Anger in Rome over rock musical based on the life of the Emperor Nero





He famously fiddled while Rome burned, but a rock musical based on the life of the Emperor Nero has provoked a clamour of outrage in the Eternal City.

The musical will be performed on a huge covered stage that has been specially erected amid the ancient ruins of the Roman Forum, once the beating heart of the empire.

The 45ft-high stage has been erected on top of the Palatine Hill, where emperors once built richly-decorated palaces, and overlooks the Colosseum, just a few hundred yards away.

The stage and seating, which will accommodate 3,000 spectators, has been described as an eyesore by archaeologists and heritage campaigners, who say it should never have been allowed.

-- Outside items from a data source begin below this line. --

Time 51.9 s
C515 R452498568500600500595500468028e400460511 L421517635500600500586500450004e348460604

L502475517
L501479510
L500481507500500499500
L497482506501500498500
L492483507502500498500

The musical, “Divine Nero – Rock Opera” – will run from June 1 until September 10, with campaigners worried that blaring music will spoil the ambience of the ancient site. 

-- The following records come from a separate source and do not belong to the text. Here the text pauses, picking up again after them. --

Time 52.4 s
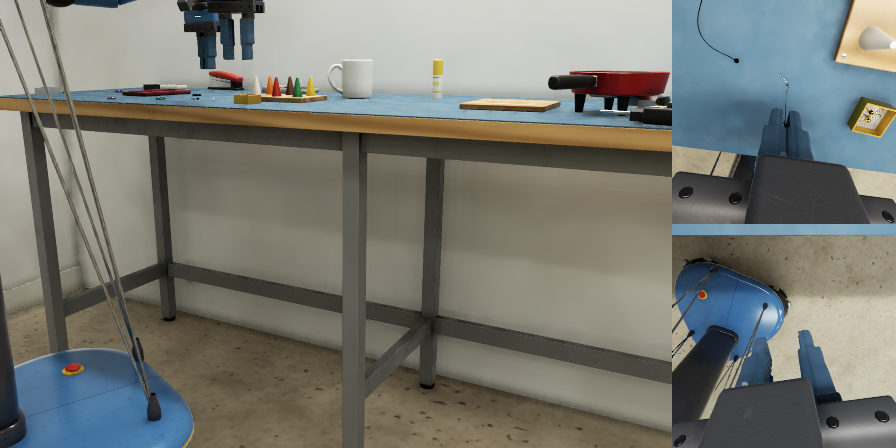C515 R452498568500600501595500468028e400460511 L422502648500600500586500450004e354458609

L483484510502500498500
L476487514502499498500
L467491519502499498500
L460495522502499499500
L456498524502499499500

“The stage that has been built on top of the Palatine, in the heart of the Roman Forum, is beyond the realms of imagination. It tramples on the protection of the area,” said Nathalie Naim, a city councilor. “It’s absurd that such a large structure should have been given authorisation.”

Valeria Grilli, of the Italian Environment Fund, said: “The people who are meant to be preserving our cultural heritage have allowed a music show that has one objective – to make money.”

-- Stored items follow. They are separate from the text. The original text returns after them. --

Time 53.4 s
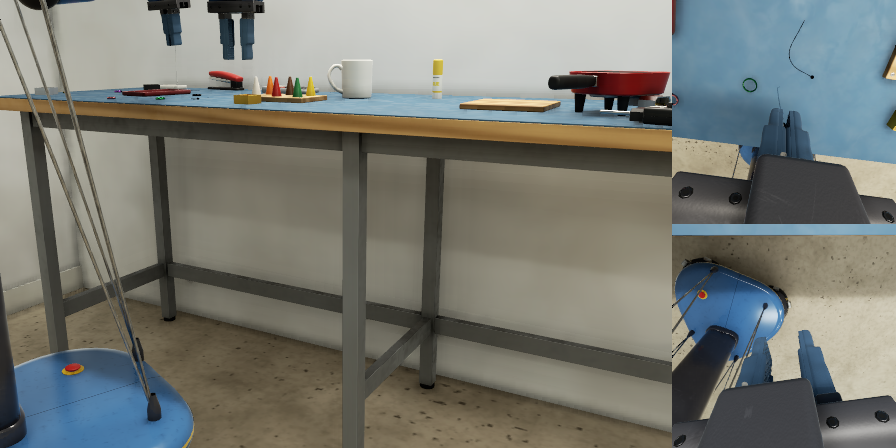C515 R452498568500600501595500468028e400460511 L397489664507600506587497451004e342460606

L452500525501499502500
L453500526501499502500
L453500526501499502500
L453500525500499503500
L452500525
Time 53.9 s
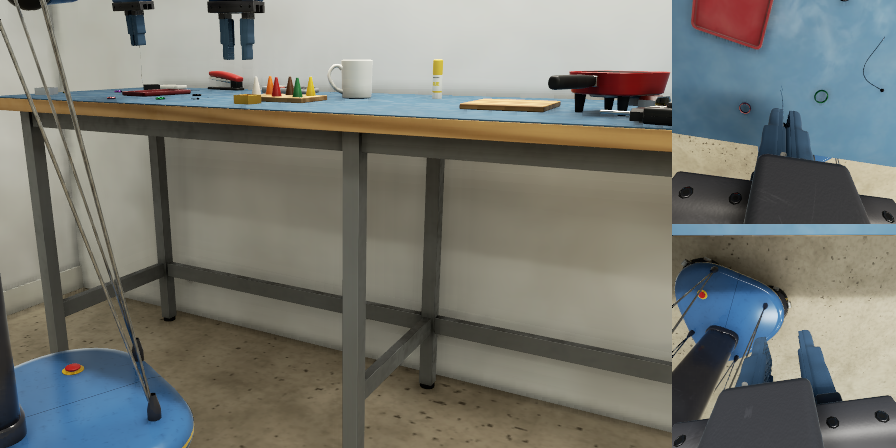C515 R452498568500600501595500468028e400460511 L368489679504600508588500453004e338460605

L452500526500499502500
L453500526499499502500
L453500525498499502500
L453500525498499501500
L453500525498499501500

The building of the stage has blocked an important archaeological dig, experts say. A team of French archaeologists was due to start a dig at the site this summer but have been told that they no longer have access.

The stage is located close to where Nero built a sumptuous, rotating dining hall to show off his wealth and power.  Described in detail by the Roman historian Suetonius, its remains were found in 2009.

The dig should have resumed in May and the French archaeologist in charge of the project was “almost in tears, beside himself,” said Filippo Coarelli, a professor of archaeology from Perugia University in Umbria.

“They were told at the last minute that the dig has been suspended indefinitely,” Prof Coarelli told La Repubblica newspaper. “Within the site are heavy lorries and huge cranes – practically the whole area has been taken over,” he said. 

“This is a very fragile archaeological area and the stage has been built above the remains of a temple dedicated to [Roman emperor] Heligobalus. It’s unacceptable that such a place can be used for a spectacle like this. It’s a mess.”

Heritage officials defended the event, saying that it would bring in much-needed revenue for further exploration of the archaeological site.

The organisers will pay the city of Rome €250,000 for the use of the location, as well as three per cent of ticket sales, and have pledged not to damage the site.

The musical, to be performed in Italian and English, will boast special effects and have a cast of dancers, acrobats and actors who will recount the story of Nero’s tumultuous life.

Regarded by historians as an ineffectual and brutal emperor, Nero ruled from 37 AD - 68 AD. When much of Rome was destroyed in a fire, he attempted to divert blame from himself to the Christians, then a small religious sect, prompting a campaign of persecution.

He built a vast palace, known as the Domus Aurea or Golden House, and erected a giant gilded statue of himself, known as the Colossus, which gave its name to the Colosseum amphitheatre. Deserted by his legions and declared a public enemy by the Senate, he committed suicide in 68 AD.